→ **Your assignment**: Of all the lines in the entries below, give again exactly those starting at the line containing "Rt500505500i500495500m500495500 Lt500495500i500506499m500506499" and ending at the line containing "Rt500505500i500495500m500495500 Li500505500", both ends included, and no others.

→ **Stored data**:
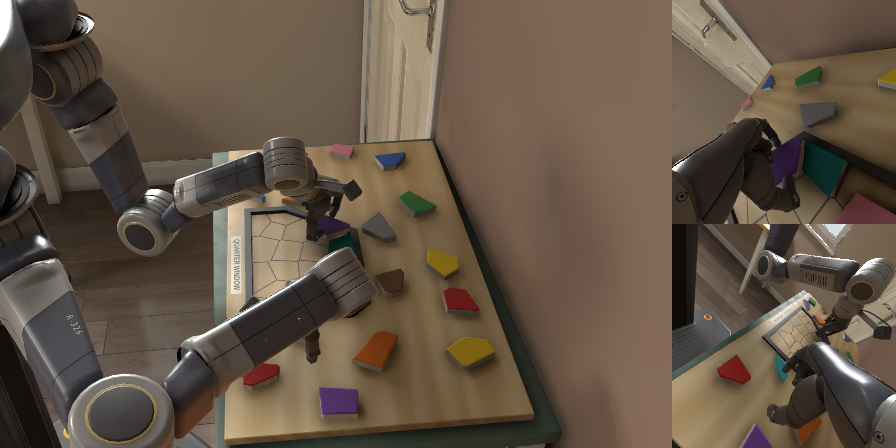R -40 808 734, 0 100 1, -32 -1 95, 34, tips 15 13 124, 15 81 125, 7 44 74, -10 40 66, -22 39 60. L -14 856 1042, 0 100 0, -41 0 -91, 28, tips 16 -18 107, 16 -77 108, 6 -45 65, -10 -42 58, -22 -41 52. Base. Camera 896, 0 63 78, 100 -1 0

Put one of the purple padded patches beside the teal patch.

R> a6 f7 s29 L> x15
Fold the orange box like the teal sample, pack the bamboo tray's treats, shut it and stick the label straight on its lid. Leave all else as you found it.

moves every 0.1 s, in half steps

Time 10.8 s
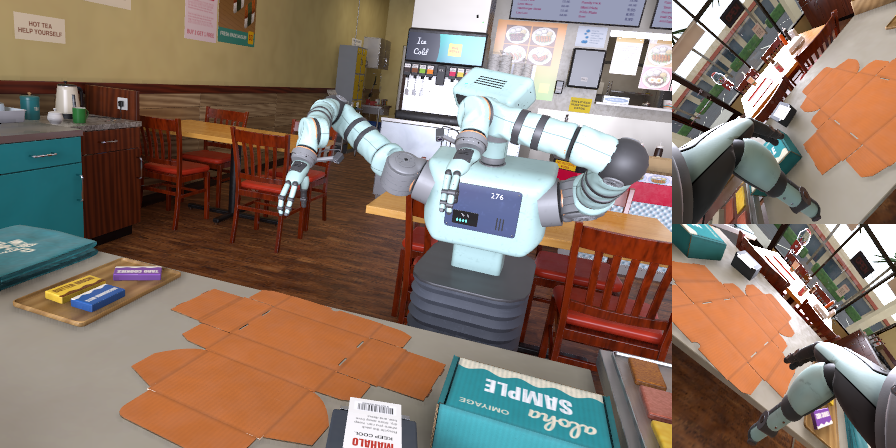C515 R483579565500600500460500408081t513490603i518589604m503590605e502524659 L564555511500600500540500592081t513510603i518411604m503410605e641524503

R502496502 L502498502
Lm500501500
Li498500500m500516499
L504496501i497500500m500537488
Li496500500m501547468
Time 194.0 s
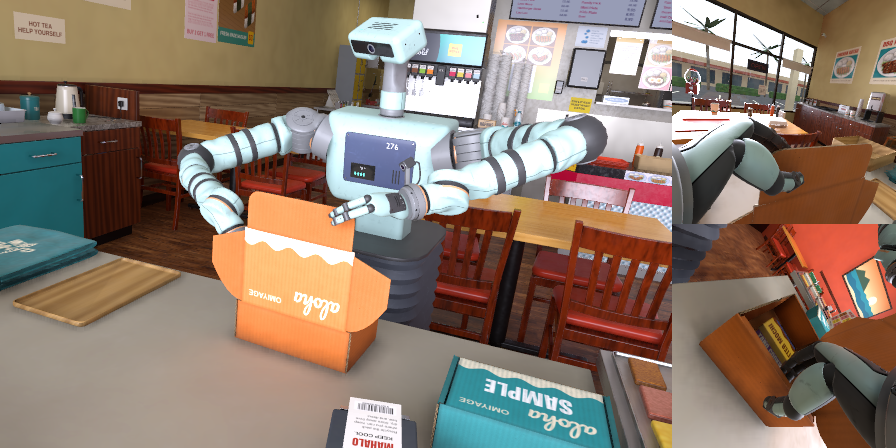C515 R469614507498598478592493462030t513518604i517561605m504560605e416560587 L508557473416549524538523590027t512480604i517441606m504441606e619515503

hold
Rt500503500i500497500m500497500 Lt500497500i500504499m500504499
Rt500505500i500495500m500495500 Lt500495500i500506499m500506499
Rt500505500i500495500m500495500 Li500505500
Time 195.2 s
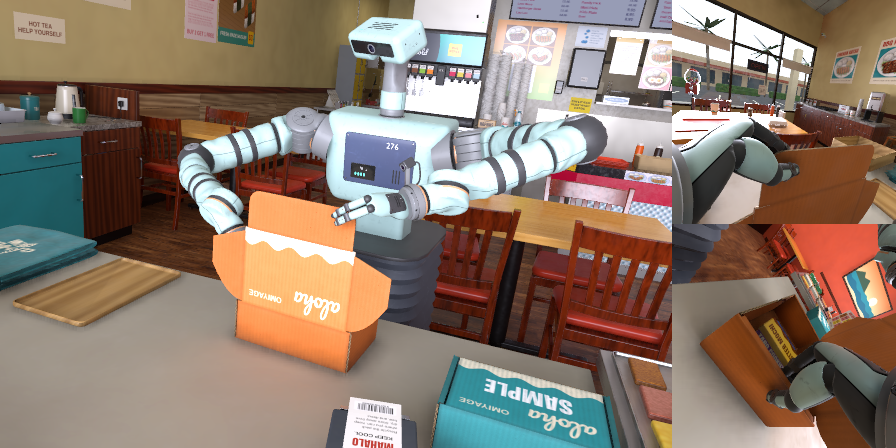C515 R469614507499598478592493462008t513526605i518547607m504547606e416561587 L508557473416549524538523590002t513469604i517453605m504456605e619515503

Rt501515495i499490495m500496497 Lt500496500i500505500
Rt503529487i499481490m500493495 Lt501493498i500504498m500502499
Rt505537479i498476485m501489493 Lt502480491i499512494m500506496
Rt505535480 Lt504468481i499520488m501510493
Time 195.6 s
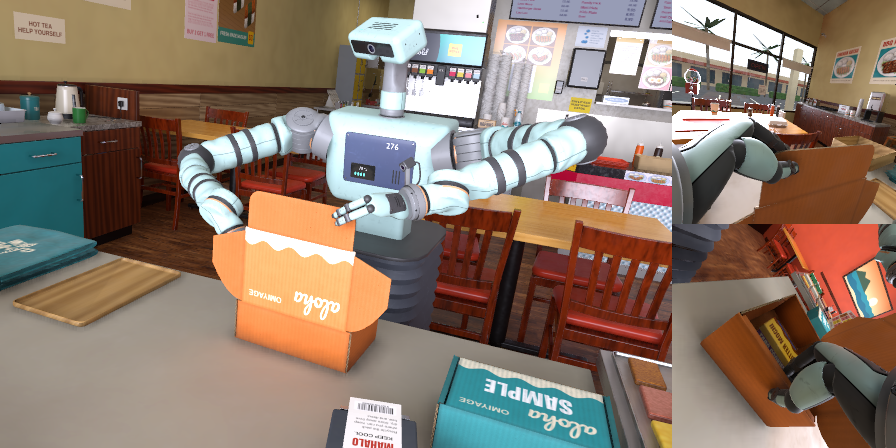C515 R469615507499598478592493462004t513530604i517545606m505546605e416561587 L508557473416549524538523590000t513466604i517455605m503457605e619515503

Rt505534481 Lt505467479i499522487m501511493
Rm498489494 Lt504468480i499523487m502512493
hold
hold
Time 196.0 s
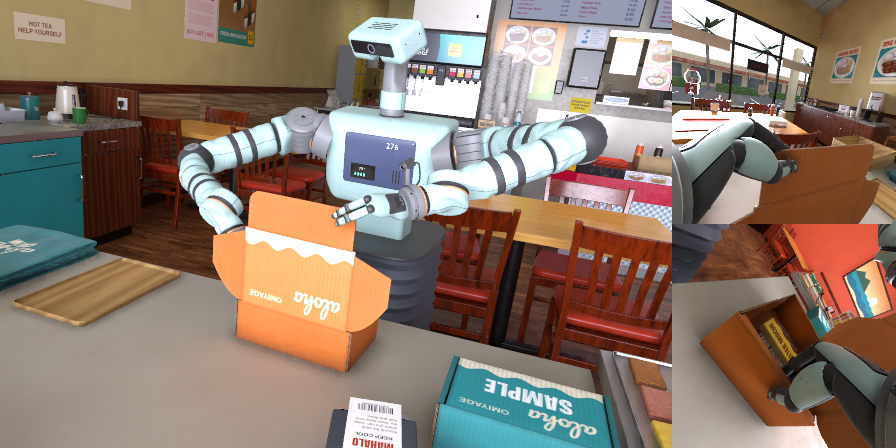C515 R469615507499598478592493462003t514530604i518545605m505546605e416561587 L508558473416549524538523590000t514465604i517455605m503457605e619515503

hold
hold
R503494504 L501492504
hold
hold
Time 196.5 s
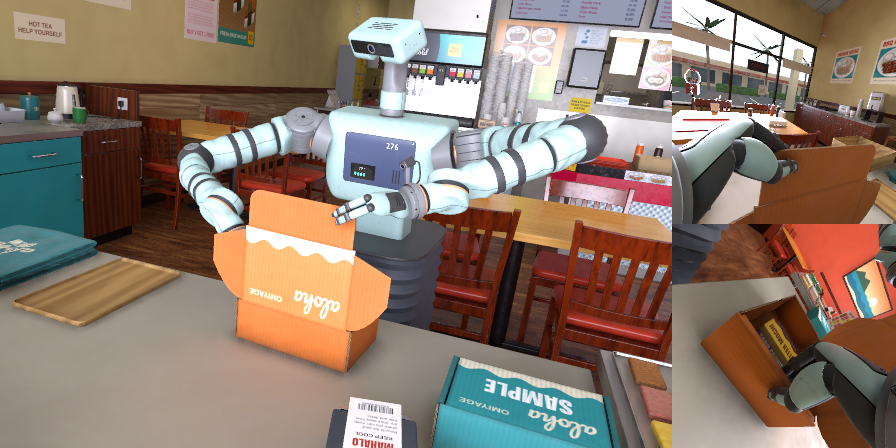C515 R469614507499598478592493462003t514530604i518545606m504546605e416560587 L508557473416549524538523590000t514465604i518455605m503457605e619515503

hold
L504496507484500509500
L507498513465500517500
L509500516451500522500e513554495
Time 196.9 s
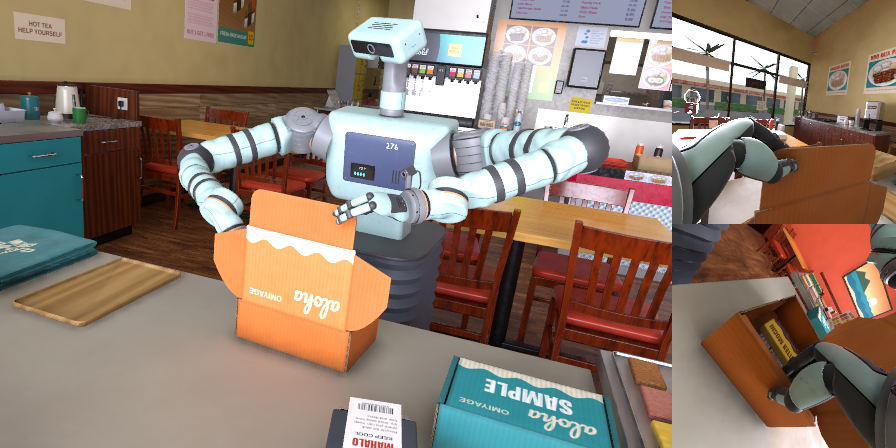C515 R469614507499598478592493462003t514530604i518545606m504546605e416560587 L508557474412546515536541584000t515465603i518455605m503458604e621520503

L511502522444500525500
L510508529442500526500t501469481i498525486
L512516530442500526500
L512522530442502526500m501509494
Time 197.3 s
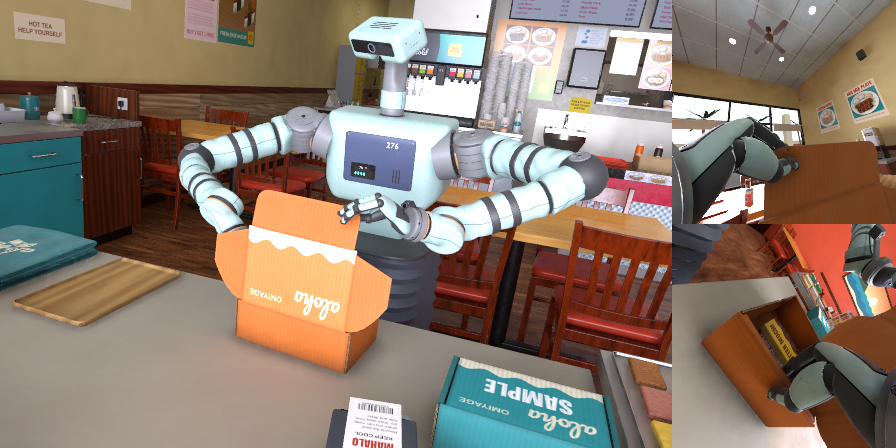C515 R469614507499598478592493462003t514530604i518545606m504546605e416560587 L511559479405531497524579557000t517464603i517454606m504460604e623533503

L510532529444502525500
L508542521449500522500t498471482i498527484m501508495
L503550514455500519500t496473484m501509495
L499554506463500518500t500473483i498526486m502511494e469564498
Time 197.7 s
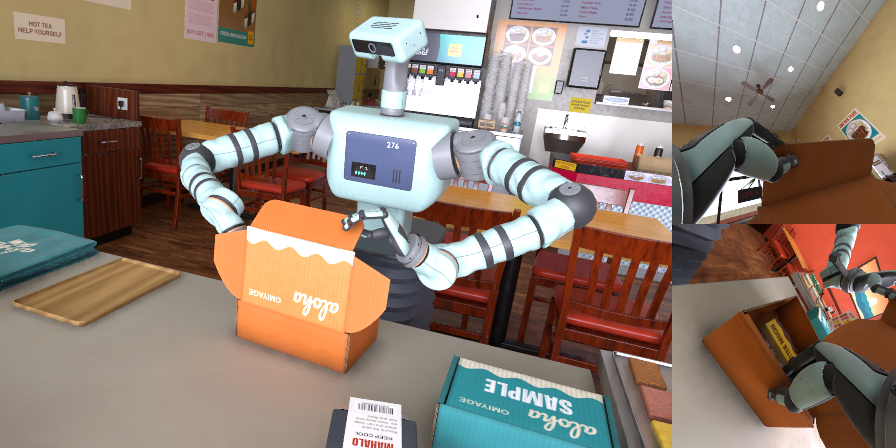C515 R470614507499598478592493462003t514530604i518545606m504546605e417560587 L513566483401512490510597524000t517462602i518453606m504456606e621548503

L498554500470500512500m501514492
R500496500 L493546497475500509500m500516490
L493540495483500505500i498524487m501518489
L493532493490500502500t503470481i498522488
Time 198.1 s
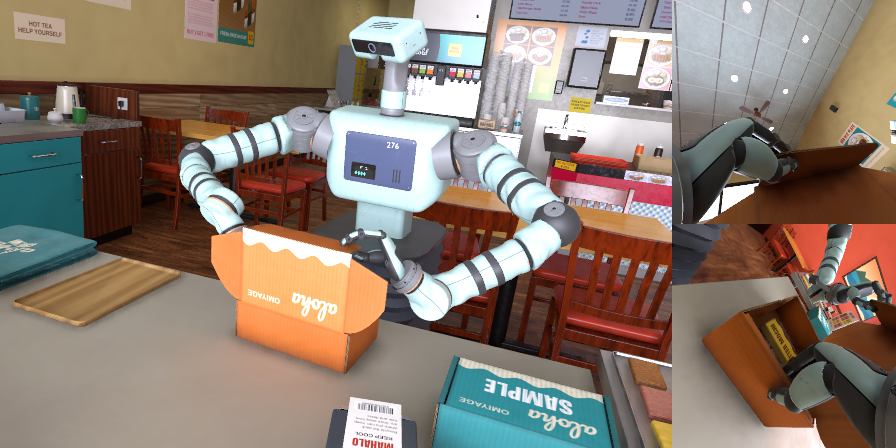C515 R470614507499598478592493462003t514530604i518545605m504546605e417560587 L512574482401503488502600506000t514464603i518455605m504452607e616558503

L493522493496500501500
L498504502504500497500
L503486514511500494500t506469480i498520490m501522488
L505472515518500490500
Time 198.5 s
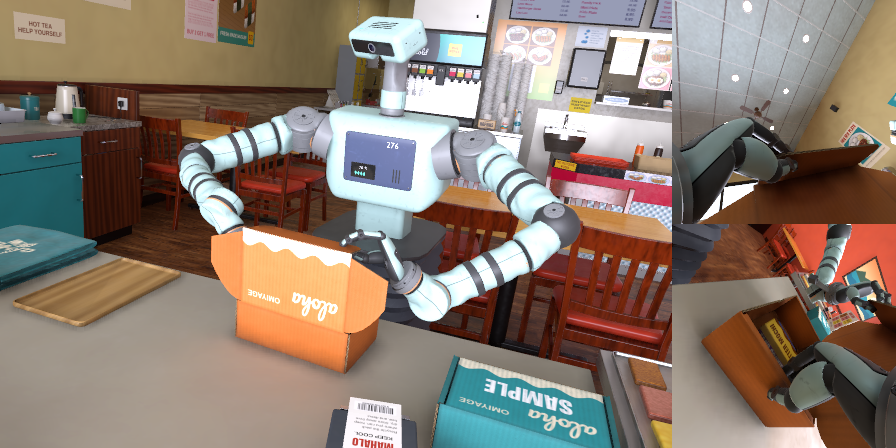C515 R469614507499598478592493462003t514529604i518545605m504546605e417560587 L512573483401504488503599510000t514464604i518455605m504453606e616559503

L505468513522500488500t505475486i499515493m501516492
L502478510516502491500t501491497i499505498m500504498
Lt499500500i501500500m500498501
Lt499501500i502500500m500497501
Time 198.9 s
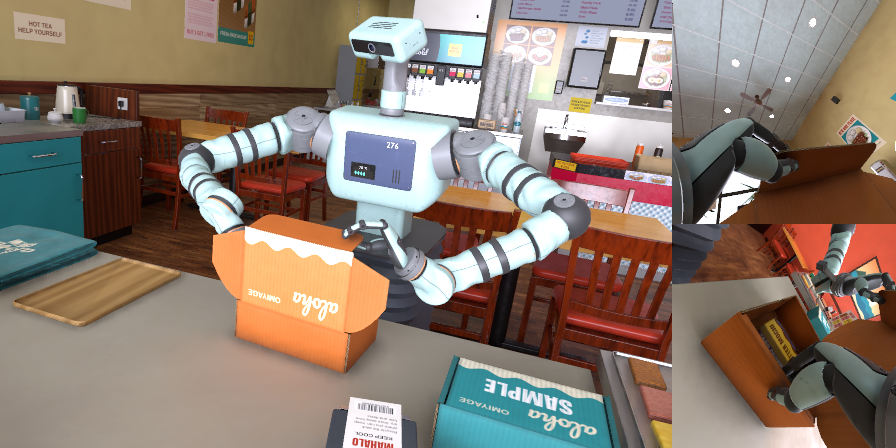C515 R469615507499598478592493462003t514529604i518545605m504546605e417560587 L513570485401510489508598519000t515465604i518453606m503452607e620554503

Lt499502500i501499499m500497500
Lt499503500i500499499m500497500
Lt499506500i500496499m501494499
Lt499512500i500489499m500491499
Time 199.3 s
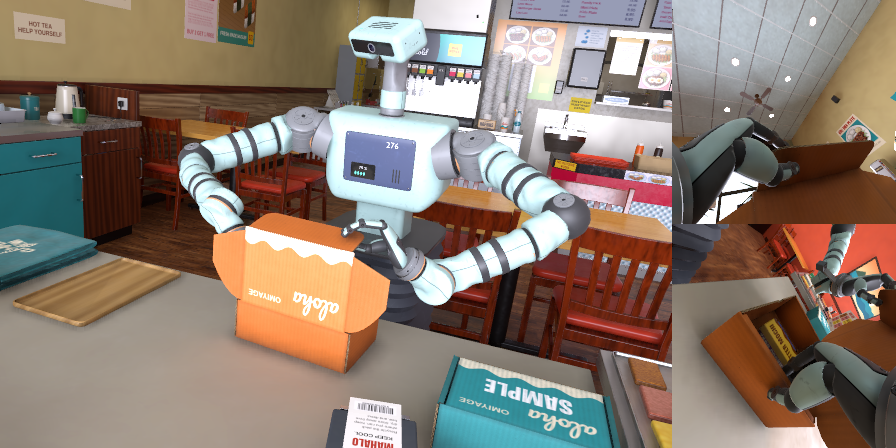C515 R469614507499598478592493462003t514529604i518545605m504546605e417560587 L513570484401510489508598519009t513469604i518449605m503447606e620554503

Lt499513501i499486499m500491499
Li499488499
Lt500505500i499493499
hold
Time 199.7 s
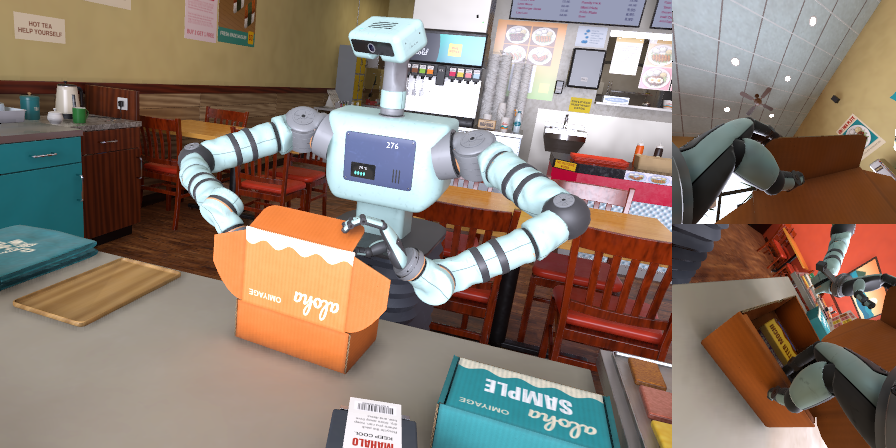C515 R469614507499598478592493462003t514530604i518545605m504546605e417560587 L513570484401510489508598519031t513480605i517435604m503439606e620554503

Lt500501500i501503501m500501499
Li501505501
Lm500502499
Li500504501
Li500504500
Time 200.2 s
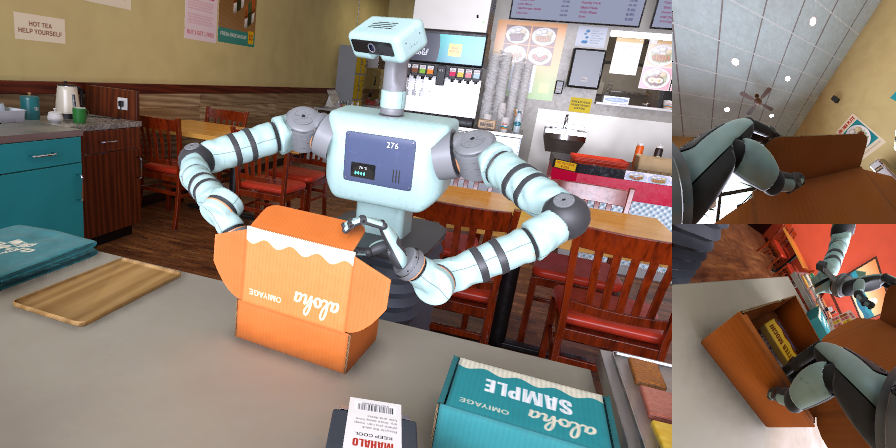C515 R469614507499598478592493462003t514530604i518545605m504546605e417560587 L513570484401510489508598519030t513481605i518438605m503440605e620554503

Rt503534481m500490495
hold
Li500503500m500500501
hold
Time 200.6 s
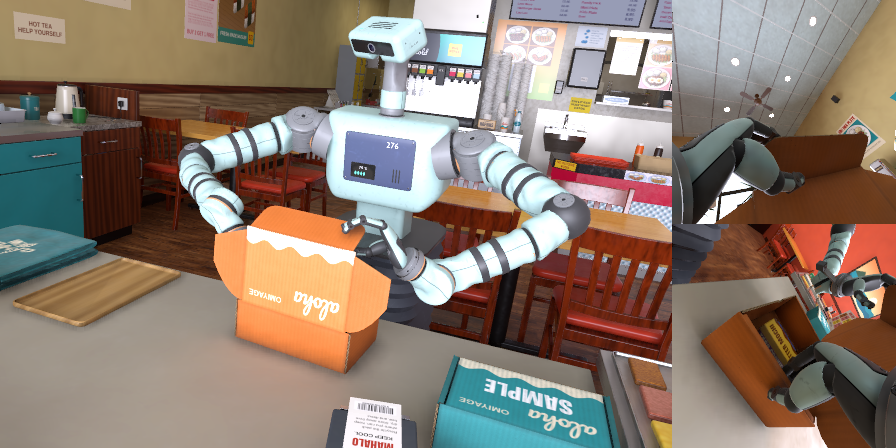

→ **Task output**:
Rt500505500i500495500m500495500 Lt500495500i500506499m500506499
Rt500505500i500495500m500495500 Li500505500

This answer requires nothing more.